The Department of Homeland Security did not respond to requests for comment. When pressed over whether his administration responded early enough to combat the pandemic, Mr. Trump has repeatedly pointed to one of his favored topics: border restrictions.

“I think we’ve made a lot of really good decisions,” Mr. Trump said during a White House briefing last month. “The big decision was closing the border or doing the ban — people coming in from China.”

In addition to barring foreigners from China, Iran, the United Kingdom, Ireland and much of Europe, he has also cited the risks of spreading the coronavirus to effectively seal the southwestern border to asylum-seeking migrants.

More than 16,700 migrants were stopped by border officials in April, according to Customs and Border Protection data released Thursday, down from more than 34,000 in March and a steep decline from last May’s total of 144,116 — the highest single monthly total of border arrests in more than a decade. But Customs and Border Protections officers used authority granted to the surgeon general to immediately turn away 14,416 of those migrants last month without the chance to have their claim of fear heard.

While the administration’s border restrictions have prevented migrants, many fleeing violence and persecution, from entering the United States, the congressional report found that American citizens returning from coronavirus hot spots overseas passed too easily through controls.

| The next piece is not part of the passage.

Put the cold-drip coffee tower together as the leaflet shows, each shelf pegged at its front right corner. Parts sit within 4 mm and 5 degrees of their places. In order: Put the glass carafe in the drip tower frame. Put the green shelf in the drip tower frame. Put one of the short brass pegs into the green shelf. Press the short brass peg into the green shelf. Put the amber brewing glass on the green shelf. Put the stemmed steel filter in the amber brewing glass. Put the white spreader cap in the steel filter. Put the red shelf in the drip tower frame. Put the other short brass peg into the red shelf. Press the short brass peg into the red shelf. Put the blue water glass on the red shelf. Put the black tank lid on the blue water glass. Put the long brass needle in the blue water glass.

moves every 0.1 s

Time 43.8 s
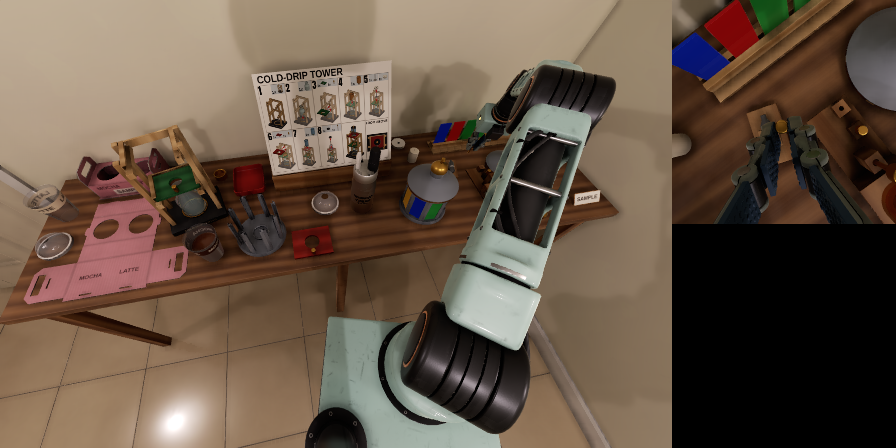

After announcing the barring of foreigners from China in late January, Mr. Trump expanded the travel restrictions to more than two dozen European countries in March. American citizens returning from those countries or South Korea were funneled to 13 designated airports, where they were met by a customs officer, asked questions about their travel and medical history, and could be referred to a screening by a medical official.

But Mr. Trump’s erroneous announcement from the White House that he would be “suspending all travel from Europe to the United States,” when it only applied to foreigners, sparked a race to return to the U.S. and chaotic crowds at airports. Administration officials “were so focused on getting staffed up” that they did not address the need for social distancing measures before the restrictions were implemented, according to a statement from the oversight committee.